However it will still be needed to do screen checks by needle matching to make sure that anything that we can see via the API is really visible to the user.

Actions #4

Updated by riafarov over 5 years ago

Just a quick one, all the commands you've tried, do they work in exactly same way as for ncurses?
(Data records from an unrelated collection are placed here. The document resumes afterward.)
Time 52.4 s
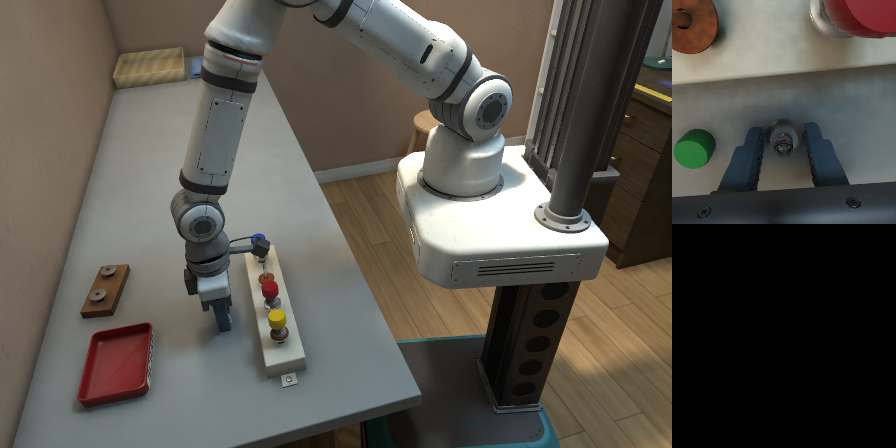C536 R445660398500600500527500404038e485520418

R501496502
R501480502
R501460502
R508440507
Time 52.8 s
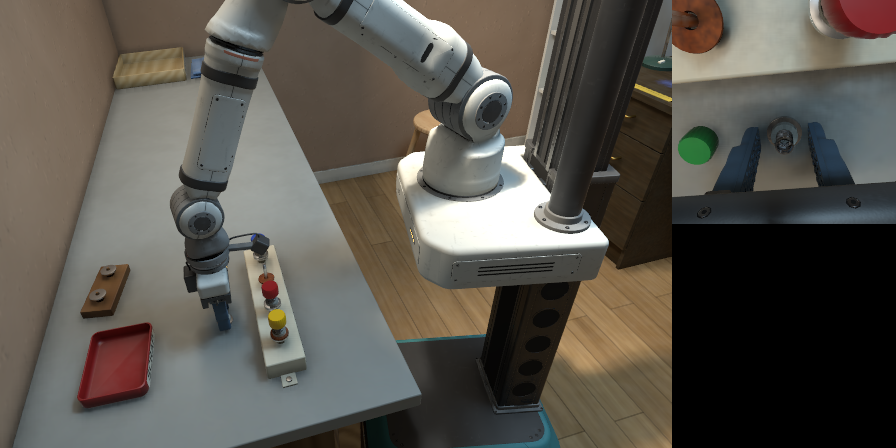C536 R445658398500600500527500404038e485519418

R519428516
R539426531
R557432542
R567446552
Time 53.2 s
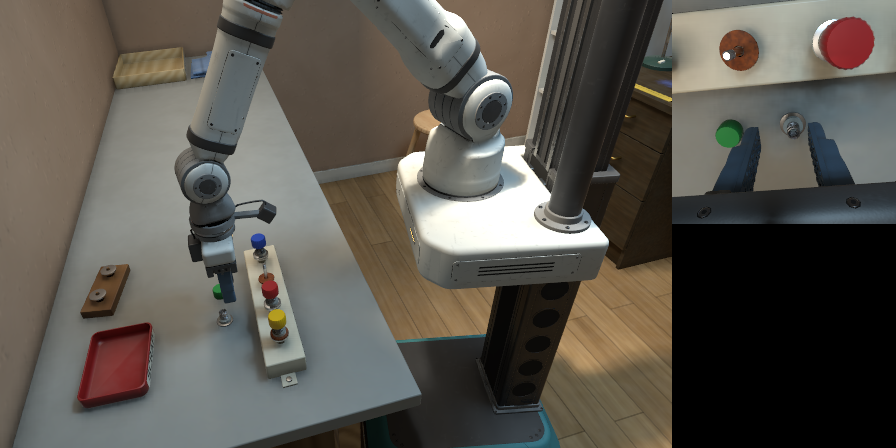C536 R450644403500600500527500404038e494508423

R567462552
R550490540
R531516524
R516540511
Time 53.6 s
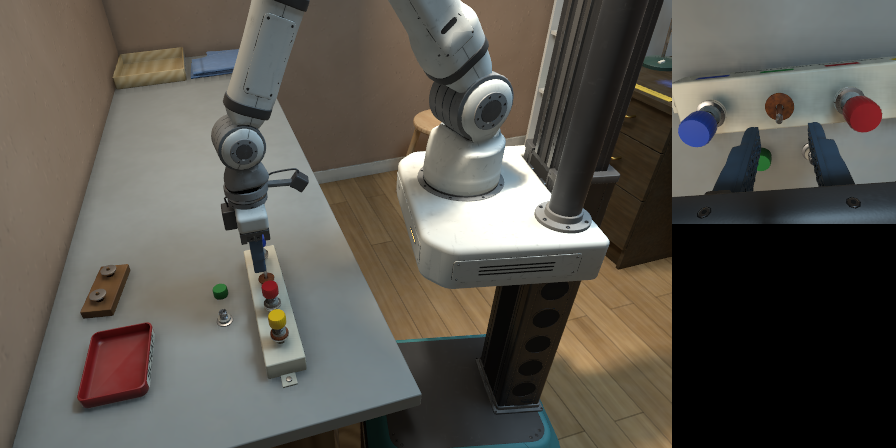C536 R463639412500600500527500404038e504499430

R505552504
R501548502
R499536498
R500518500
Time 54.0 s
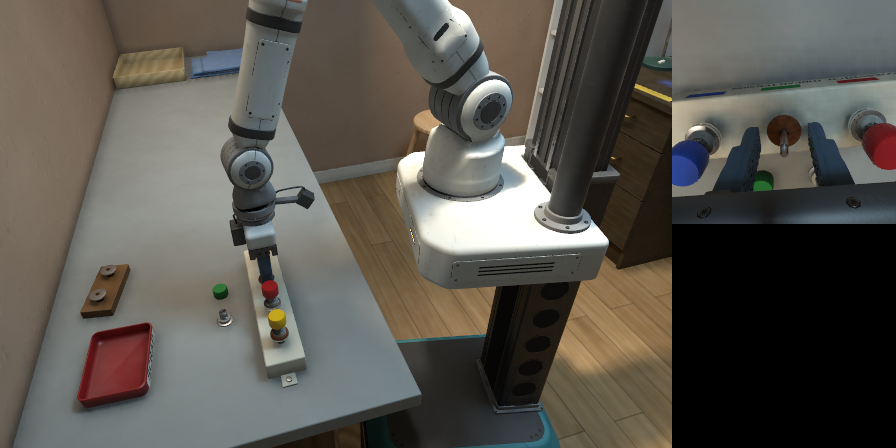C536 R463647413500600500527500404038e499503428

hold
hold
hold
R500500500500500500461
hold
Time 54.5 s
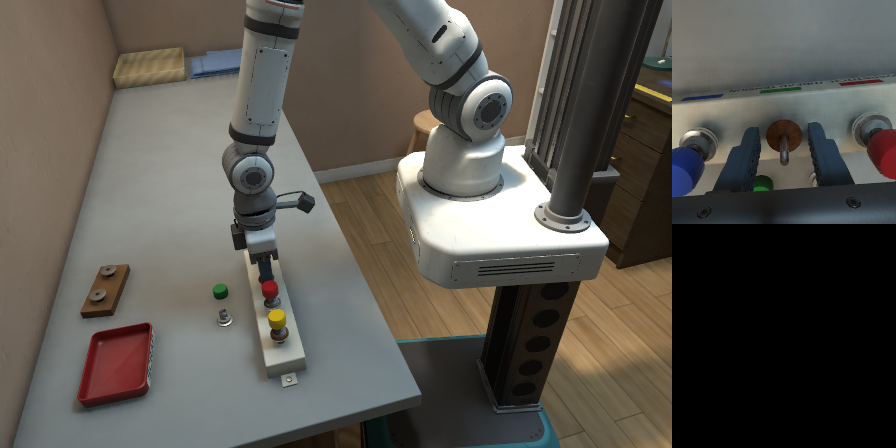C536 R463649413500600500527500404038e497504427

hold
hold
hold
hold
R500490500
Or action names can be different, etc.?

Actions #5

Updated by cwh over 5 years ago

About inspecting the dialog and contents of widgets:

After filling a text entry using
http://d133.suse.de:14155/widgets?id=name&action=enter_text&value=router

the call

http://d133.suse.de:14155/widgets?id=name

returns

[
{
"class" : "YInputField",
"debug_label" : "Hostname",
"hstretch" : true,
"id" : "name",
"label" : "&Hostname",
"password_mode" : false,
"value" : "router"
}
]

So data entry can easily be verified.

Actions #6

Updated by cwh over 5 years ago

riafarov wrote:

Just a quick one, all the commands you've tried, do they work in exactly same way as for ncurses? Or action names can be different, etc.?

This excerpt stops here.